Benché poi tutto romano, Zeichen nasce e trascorre i primi anni in una Fiume sorvolata dai B-17 in missione verso l’Austria (in FIUME 1944, p. 418, a “quote regali” in INFANZIA, p. 225). Non affronta l’aereo con leggerezza, ma sempre con proprietà scientifica
Dalle figurine copiammo in segreto / i progressi dell’aviazione nel secondo conflitto mondiale / e progettammo un velivolo dall’inedita linea aerofallica / battezzandolo ereticamente Vulcan. / Era un caccia strategico con ali a delta, / volava a basse quote tra le file dei banchi / sfuggendo all’intercettazione oculare / ed acustica della maestra. (1)
Il lavoro di Zeichen manifesta un’approfondita conoscenza non solo sul corto respiro, ma anche funzionale, tanto da spiegare meglio di molti tecnici meccanismi operativi, come per esempio la SIGINT
Da secoli i guardiamarina / tengono puntati i binocoli / sul passaggio dello stretto. / Ingigantita dalle lenti, / lo attraversa una squadra / d’incrociatori sovietici / della classe “Kirov”: / osservano il silenzio radar / per non lasciare impronte / nelle memorie di quelli inglesi. (2)
Se la guerra – come le donne e Roma, sempre, ma anche la Borsa, per esempio, nelle opere più recenti – è una costante, in profondità si muovono certe nitide ossessioni. Gibilterra, per esempio. L’altra è il radar (3), frequente occorrenza come il ghiaccio della Plath o l’aveugle di Eluard. Che l’Italia fosse stata all’avanguardia nello sfruttamento dei “raggi elettrici” e che nella Seconda Guerra Mondiale si procedesse ancora a vista è per Zeichen assolutamente intollerabile. Individua il problema in una differenza filosofica che ricorre spesso nei suo versi, quella che vede confrontarsi l’idealismo un po’ magico tedesco e il retorico umanesimo italiano con il neopositivismo anglosassone (4).
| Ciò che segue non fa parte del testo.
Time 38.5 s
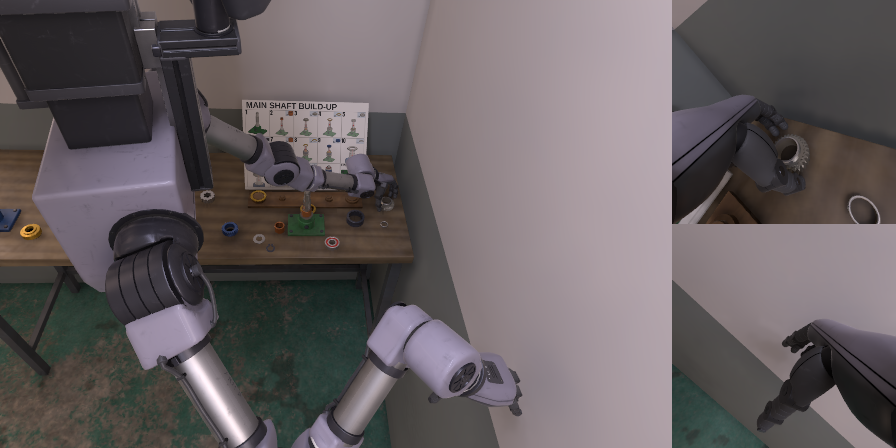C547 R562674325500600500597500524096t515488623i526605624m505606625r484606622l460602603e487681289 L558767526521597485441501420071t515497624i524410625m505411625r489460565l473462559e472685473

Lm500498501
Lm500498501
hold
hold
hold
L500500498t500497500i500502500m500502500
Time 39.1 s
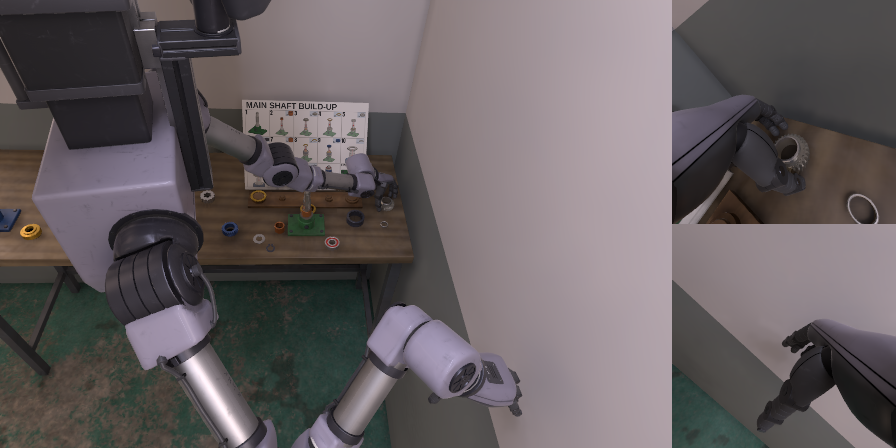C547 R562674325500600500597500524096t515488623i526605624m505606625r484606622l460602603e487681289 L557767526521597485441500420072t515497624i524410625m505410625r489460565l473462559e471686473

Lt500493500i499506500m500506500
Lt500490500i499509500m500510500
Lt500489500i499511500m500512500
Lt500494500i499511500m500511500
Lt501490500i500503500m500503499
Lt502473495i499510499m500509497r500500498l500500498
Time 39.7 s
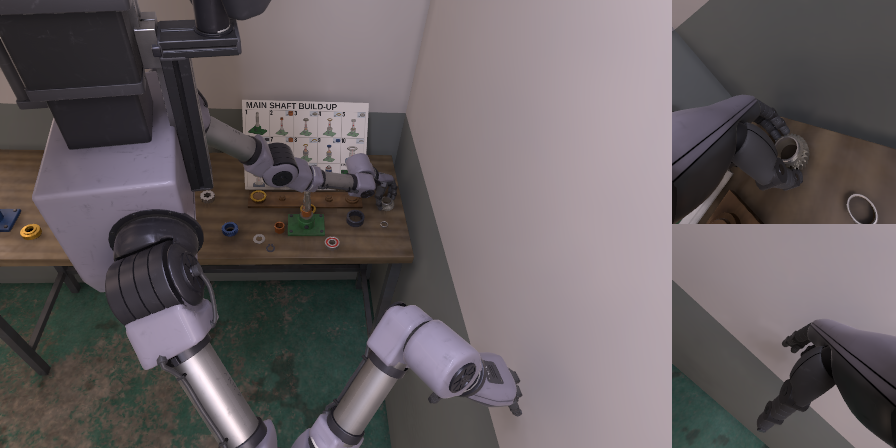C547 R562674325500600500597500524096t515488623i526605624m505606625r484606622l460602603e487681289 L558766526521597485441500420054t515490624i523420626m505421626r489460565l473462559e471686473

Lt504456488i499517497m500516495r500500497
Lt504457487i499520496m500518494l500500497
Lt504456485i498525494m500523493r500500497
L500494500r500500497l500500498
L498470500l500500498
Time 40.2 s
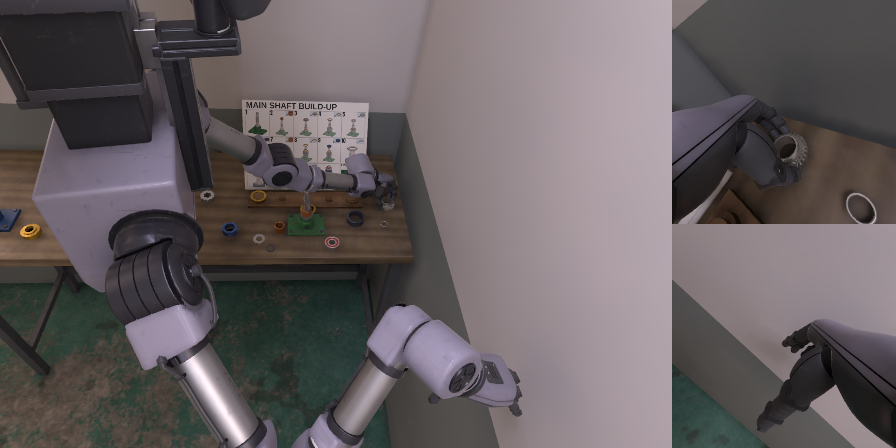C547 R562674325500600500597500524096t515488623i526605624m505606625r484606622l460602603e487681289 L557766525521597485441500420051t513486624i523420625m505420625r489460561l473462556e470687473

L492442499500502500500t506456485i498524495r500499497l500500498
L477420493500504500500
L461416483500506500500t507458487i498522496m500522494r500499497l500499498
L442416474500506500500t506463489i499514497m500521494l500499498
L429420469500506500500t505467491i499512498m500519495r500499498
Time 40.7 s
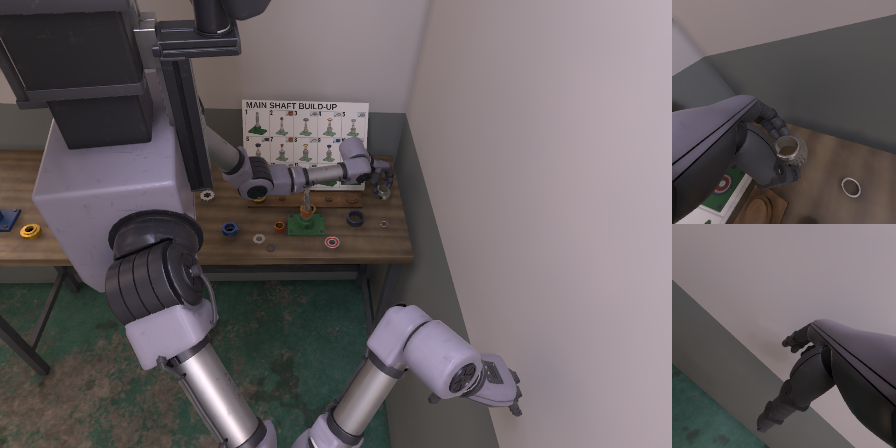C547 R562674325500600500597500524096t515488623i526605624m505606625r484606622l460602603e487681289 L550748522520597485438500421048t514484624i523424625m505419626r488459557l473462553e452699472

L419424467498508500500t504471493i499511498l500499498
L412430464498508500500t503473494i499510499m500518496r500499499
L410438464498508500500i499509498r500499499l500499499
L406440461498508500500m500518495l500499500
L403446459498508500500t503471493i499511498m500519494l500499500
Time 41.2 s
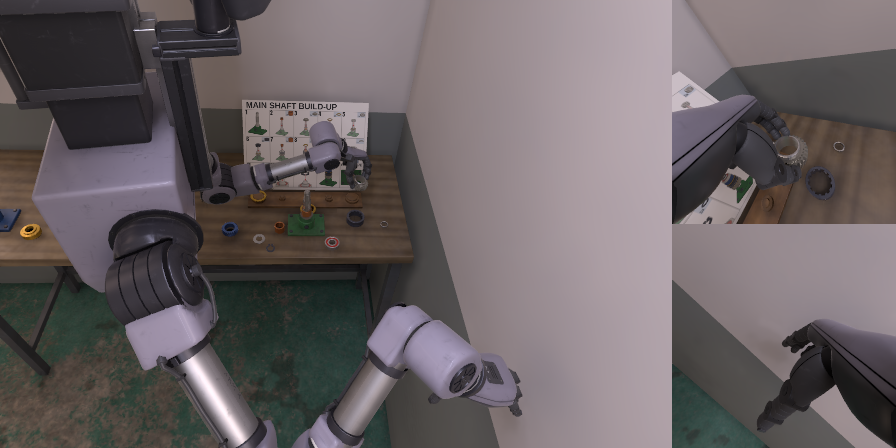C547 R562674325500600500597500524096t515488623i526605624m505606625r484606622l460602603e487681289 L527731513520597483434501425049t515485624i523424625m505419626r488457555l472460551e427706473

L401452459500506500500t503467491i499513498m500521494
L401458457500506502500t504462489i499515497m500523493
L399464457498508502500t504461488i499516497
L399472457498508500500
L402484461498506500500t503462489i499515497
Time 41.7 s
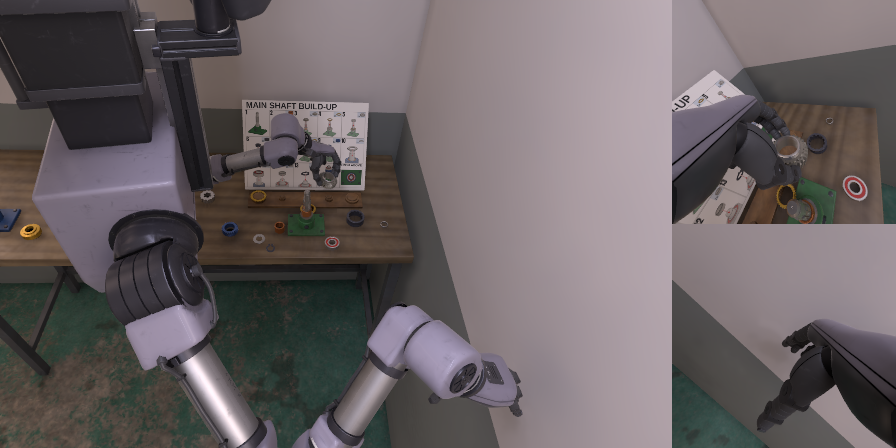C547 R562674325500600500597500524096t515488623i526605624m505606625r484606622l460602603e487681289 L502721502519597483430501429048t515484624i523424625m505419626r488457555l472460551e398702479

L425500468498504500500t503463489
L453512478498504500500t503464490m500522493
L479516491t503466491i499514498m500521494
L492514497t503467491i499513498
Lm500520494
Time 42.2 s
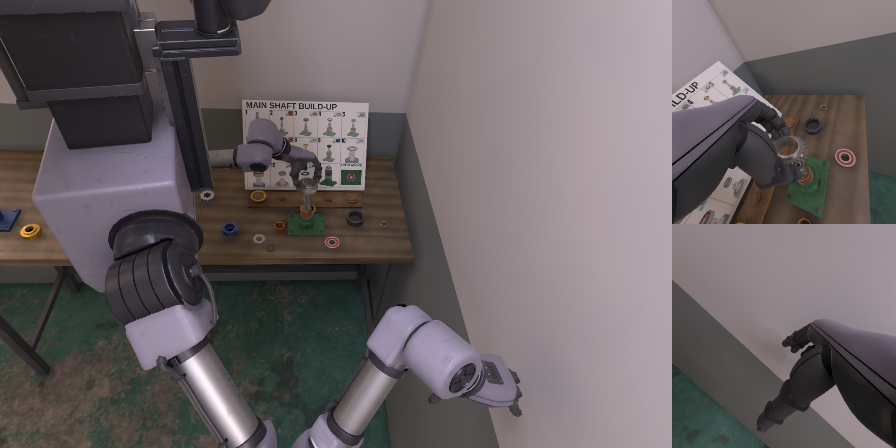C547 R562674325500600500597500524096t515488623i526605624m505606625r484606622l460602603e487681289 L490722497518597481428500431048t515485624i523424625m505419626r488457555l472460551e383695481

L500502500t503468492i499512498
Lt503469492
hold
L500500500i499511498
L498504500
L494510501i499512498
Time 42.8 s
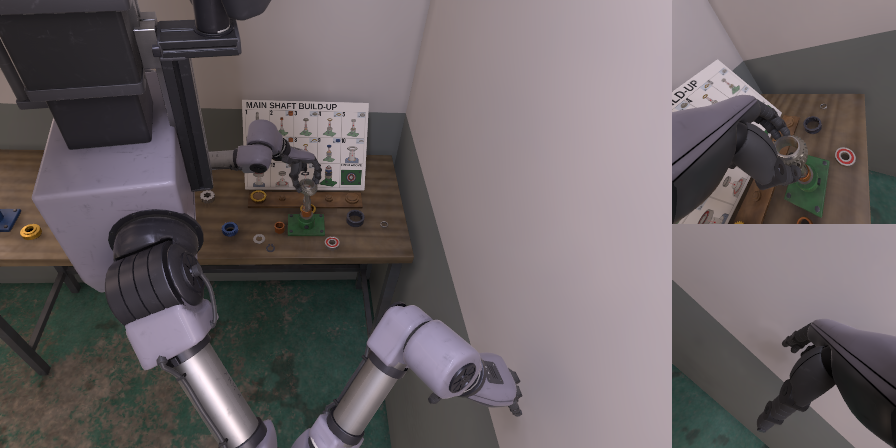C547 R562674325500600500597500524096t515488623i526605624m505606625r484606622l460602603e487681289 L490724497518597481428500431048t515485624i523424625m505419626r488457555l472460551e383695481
Si scaglia con violenza contro questa cecità in una delle opere di Piccola Pinacoteca dedicata ad uno dei capolavori di una tardissima aeropittura, “INCUNEANDOSI NELL’ABITATO”, 1939, DI TULLIO CRALI che conlude
L’aereo in picchiata / si incunea fra assonometrici / grattacieli di N.N. / L’arretrata tecnica fascista / non allarma gli invisibili nemici, / avendo essa per scienza / solo la gonfia retorica, / e non il veggente radar. (p. 304)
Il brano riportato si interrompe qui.